Suellen Fraga
Jan 31, 2018 · 4 min read
Foto: Maxwell Vilela (Retratista)

A chamada lei das cotas raciais (12.711), desde sua sanção em 2012, é alvo de muitas polêmicas em função das opiniões diversas sobre o acesso da população negra e pobre às universidades públicas do país.

Embora muito tenha sido discutida, pesquisada e também defendida como importante ação afirmativa para o acesso das pessoas negras à educação de ensino superior, a lei das cotas raciais frequentemente é questionada frente ao argumento das cotas sociais, de que ‘‘os direitos são iguais’’ dentre outras falas similares, posto que a realidade de classes no Brasil não é de equidade suficiente que atinja toda a população com educação básica e superior gratuita e de qualidade.

Entre uma série de dados apontados, as discussões que os movimentos negros e especialistas na área enfatizam, é sobre a necessidade de que, independente da classe social, a branquitude reconheça minimamente os privilégios acessados durante a vida, em relação às pessoas negras. E que estes privilégios foram historicamente construídos ao longo de cinco séculos de reconhecimento do Brasil enquanto nação, considerando que em quase quatro séculos, a população negra foi escravizada no processo de construção desse país, período este em que também o privilégio do acesso às instituições de educação ou qualquer outro direito civil foi negado.
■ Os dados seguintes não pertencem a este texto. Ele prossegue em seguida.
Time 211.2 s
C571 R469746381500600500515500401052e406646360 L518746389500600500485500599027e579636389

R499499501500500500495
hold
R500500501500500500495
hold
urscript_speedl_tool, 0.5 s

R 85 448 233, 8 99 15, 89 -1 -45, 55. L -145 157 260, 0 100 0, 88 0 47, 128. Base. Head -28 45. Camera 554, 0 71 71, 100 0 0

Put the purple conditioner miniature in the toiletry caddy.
Quando falamos de juventude e condições da existência em uma sociedade extremamente racista, preconceituosa e discriminatória, esse assunto também se estende considerando os dados alarmantes de jovens exterminados por arma de fogo no Brasil, sobretudo de jovens negros e periféricos, conforme o Mapa da Violência 2016. Contudo, além dos direitos cíveis que por muito tempo foi negado, nota-se ainda hoje que para a população negra, o direito à vida é uma pauta árdua a ser enfrentada, pauta essa em que deve ser implicada toda a sociedade com processos de formação, ações afirmativas, posicionamento político e com práticas antirracistas.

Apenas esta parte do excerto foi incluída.